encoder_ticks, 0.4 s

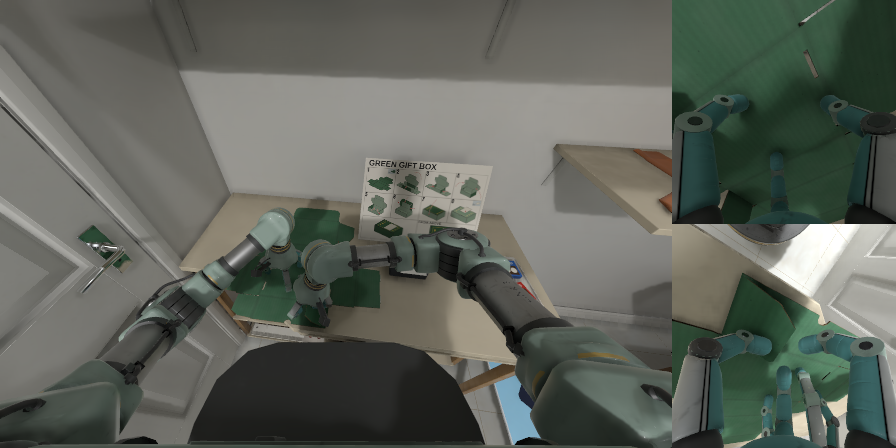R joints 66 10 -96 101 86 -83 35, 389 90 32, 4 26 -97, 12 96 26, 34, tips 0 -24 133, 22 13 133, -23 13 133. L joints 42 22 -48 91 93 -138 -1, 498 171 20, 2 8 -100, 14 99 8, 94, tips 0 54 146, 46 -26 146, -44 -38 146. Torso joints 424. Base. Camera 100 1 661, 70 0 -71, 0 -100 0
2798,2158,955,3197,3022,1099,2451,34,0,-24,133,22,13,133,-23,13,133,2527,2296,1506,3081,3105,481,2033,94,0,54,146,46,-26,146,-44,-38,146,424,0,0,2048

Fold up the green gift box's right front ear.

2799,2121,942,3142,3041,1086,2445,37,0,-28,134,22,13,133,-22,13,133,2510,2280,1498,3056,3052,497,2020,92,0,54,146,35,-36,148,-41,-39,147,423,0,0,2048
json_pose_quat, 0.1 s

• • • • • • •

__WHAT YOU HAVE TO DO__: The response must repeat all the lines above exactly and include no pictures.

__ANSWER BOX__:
encoder_ticks, 0.4 s

R joints 66 10 -96 101 86 -83 35, 389 90 32, 4 26 -97, 12 96 26, 34, tips 0 -24 133, 22 13 133, -23 13 133. L joints 42 22 -48 91 93 -138 -1, 498 171 20, 2 8 -100, 14 99 8, 94, tips 0 54 146, 46 -26 146, -44 -38 146. Torso joints 424. Base. Camera 100 1 661, 70 0 -71, 0 -100 0
2798,2158,955,3197,3022,1099,2451,34,0,-24,133,22,13,133,-23,13,133,2527,2296,1506,3081,3105,481,2033,94,0,54,146,46,-26,146,-44,-38,146,424,0,0,2048

Fold up the green gift box's right front ear.

2799,2121,942,3142,3041,1086,2445,37,0,-28,134,22,13,133,-22,13,133,2510,2280,1498,3056,3052,497,2020,92,0,54,146,35,-36,148,-41,-39,147,423,0,0,2048
json_pose_quat, 0.1 s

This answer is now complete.